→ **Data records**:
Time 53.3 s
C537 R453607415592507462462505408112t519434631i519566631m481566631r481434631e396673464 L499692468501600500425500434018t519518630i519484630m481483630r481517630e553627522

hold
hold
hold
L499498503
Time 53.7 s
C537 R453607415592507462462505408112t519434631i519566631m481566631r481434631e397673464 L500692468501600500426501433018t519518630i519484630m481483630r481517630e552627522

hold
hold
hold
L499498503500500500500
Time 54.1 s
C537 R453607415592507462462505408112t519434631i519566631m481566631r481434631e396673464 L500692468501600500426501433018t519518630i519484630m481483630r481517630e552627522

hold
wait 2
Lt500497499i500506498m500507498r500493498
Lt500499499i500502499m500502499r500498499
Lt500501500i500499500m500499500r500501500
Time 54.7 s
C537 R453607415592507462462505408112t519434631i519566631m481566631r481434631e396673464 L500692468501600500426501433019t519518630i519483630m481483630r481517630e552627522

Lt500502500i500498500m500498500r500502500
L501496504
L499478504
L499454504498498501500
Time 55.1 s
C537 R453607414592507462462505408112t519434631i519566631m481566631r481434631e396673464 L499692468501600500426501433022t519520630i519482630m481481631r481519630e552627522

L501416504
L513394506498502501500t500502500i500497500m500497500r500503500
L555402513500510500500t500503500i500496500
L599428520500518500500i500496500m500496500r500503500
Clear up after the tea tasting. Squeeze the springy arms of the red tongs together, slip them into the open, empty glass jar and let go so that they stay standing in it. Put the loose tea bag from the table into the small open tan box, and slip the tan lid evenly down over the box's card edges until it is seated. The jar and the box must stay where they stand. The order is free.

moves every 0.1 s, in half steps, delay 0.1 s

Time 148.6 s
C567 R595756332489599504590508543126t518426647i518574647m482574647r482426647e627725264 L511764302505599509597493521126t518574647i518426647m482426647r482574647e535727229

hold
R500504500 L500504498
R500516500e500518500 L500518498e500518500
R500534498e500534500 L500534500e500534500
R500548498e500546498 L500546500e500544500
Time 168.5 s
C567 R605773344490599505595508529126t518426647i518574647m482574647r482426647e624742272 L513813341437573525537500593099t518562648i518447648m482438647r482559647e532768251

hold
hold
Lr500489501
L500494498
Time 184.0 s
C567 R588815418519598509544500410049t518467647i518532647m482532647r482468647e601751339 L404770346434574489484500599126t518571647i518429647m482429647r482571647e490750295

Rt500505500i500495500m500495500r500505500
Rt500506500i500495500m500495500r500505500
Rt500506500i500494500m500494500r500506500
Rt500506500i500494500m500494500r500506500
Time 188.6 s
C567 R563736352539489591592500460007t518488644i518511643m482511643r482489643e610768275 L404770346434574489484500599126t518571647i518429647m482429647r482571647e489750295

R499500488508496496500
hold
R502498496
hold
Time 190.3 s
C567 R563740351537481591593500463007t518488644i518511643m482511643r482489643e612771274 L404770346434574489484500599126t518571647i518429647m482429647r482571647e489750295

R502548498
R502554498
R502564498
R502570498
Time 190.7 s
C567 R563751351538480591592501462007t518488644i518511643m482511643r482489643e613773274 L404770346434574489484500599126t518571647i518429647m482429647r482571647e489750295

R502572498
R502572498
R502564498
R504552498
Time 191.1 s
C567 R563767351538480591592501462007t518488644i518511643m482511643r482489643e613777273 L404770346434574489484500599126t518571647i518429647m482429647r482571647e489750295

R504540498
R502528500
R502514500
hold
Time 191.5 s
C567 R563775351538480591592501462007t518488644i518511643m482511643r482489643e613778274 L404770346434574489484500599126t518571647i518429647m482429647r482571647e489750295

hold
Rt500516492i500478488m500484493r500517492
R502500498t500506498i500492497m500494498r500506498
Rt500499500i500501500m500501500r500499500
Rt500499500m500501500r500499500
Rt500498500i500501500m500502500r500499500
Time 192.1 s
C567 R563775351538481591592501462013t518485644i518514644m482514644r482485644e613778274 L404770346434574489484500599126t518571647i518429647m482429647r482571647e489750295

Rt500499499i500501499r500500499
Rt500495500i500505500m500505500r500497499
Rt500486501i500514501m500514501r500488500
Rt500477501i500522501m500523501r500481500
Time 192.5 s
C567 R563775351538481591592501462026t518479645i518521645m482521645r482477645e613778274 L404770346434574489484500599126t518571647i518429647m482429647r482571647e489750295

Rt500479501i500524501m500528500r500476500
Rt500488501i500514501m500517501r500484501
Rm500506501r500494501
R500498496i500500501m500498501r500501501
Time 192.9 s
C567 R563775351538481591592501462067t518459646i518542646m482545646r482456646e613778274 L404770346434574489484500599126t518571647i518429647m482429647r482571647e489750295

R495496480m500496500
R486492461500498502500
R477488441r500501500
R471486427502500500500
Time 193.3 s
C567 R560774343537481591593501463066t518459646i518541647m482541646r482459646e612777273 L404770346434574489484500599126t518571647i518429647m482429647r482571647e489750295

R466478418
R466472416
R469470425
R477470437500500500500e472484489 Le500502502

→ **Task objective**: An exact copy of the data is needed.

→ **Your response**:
Time 53.3 s
C537 R453607415592507462462505408112t519434631i519566631m481566631r481434631e396673464 L499692468501600500425500434018t519518630i519484630m481483630r481517630e553627522

hold
hold
hold
L499498503
Time 53.7 s
C537 R453607415592507462462505408112t519434631i519566631m481566631r481434631e397673464 L500692468501600500426501433018t519518630i519484630m481483630r481517630e552627522

hold
hold
hold
L499498503500500500500
Time 54.1 s
C537 R453607415592507462462505408112t519434631i519566631m481566631r481434631e396673464 L500692468501600500426501433018t519518630i519484630m481483630r481517630e552627522

hold
wait 2
Lt500497499i500506498m500507498r500493498
Lt500499499i500502499m500502499r500498499
Lt500501500i500499500m500499500r500501500
Time 54.7 s
C537 R453607415592507462462505408112t519434631i519566631m481566631r481434631e396673464 L500692468501600500426501433019t519518630i519483630m481483630r481517630e552627522

Lt500502500i500498500m500498500r500502500
L501496504
L499478504
L499454504498498501500
Time 55.1 s
C537 R453607414592507462462505408112t519434631i519566631m481566631r481434631e396673464 L499692468501600500426501433022t519520630i519482630m481481631r481519630e552627522

L501416504
L513394506498502501500t500502500i500497500m500497500r500503500
L555402513500510500500t500503500i500496500
L599428520500518500500i500496500m500496500r500503500
Clear up after the tea tasting. Squeeze the springy arms of the red tongs together, slip them into the open, empty glass jar and let go so that they stay standing in it. Put the loose tea bag from the table into the small open tan box, and slip the tan lid evenly down over the box's card edges until it is seated. The jar and the box must stay where they stand. The order is free.

moves every 0.1 s, in half steps, delay 0.1 s

Time 148.6 s
C567 R595756332489599504590508543126t518426647i518574647m482574647r482426647e627725264 L511764302505599509597493521126t518574647i518426647m482426647r482574647e535727229

hold
R500504500 L500504498
R500516500e500518500 L500518498e500518500
R500534498e500534500 L500534500e500534500
R500548498e500546498 L500546500e500544500
Time 168.5 s
C567 R605773344490599505595508529126t518426647i518574647m482574647r482426647e624742272 L513813341437573525537500593099t518562648i518447648m482438647r482559647e532768251

hold
hold
Lr500489501
L500494498
Time 184.0 s
C567 R588815418519598509544500410049t518467647i518532647m482532647r482468647e601751339 L404770346434574489484500599126t518571647i518429647m482429647r482571647e490750295

Rt500505500i500495500m500495500r500505500
Rt500506500i500495500m500495500r500505500
Rt500506500i500494500m500494500r500506500
Rt500506500i500494500m500494500r500506500
Time 188.6 s
C567 R563736352539489591592500460007t518488644i518511643m482511643r482489643e610768275 L404770346434574489484500599126t518571647i518429647m482429647r482571647e489750295

R499500488508496496500
hold
R502498496
hold
Time 190.3 s
C567 R563740351537481591593500463007t518488644i518511643m482511643r482489643e612771274 L404770346434574489484500599126t518571647i518429647m482429647r482571647e489750295

R502548498
R502554498
R502564498
R502570498
Time 190.7 s
C567 R563751351538480591592501462007t518488644i518511643m482511643r482489643e613773274 L404770346434574489484500599126t518571647i518429647m482429647r482571647e489750295

R502572498
R502572498
R502564498
R504552498
Time 191.1 s
C567 R563767351538480591592501462007t518488644i518511643m482511643r482489643e613777273 L404770346434574489484500599126t518571647i518429647m482429647r482571647e489750295

R504540498
R502528500
R502514500
hold
Time 191.5 s
C567 R563775351538480591592501462007t518488644i518511643m482511643r482489643e613778274 L404770346434574489484500599126t518571647i518429647m482429647r482571647e489750295

hold
Rt500516492i500478488m500484493r500517492
R502500498t500506498i500492497m500494498r500506498
Rt500499500i500501500m500501500r500499500
Rt500499500m500501500r500499500
Rt500498500i500501500m500502500r500499500
Time 192.1 s
C567 R563775351538481591592501462013t518485644i518514644m482514644r482485644e613778274 L404770346434574489484500599126t518571647i518429647m482429647r482571647e489750295

Rt500499499i500501499r500500499
Rt500495500i500505500m500505500r500497499
Rt500486501i500514501m500514501r500488500
Rt500477501i500522501m500523501r500481500
Time 192.5 s
C567 R563775351538481591592501462026t518479645i518521645m482521645r482477645e613778274 L404770346434574489484500599126t518571647i518429647m482429647r482571647e489750295

Rt500479501i500524501m500528500r500476500
Rt500488501i500514501m500517501r500484501
Rm500506501r500494501
R500498496i500500501m500498501r500501501
Time 192.9 s
C567 R563775351538481591592501462067t518459646i518542646m482545646r482456646e613778274 L404770346434574489484500599126t518571647i518429647m482429647r482571647e489750295

R495496480m500496500
R486492461500498502500
R477488441r500501500
R471486427502500500500
Time 193.3 s
C567 R560774343537481591593501463066t518459646i518541647m482541646r482459646e612777273 L404770346434574489484500599126t518571647i518429647m482429647r482571647e489750295

R466478418
R466472416
R469470425
R477470437500500500500e472484489 Le500502502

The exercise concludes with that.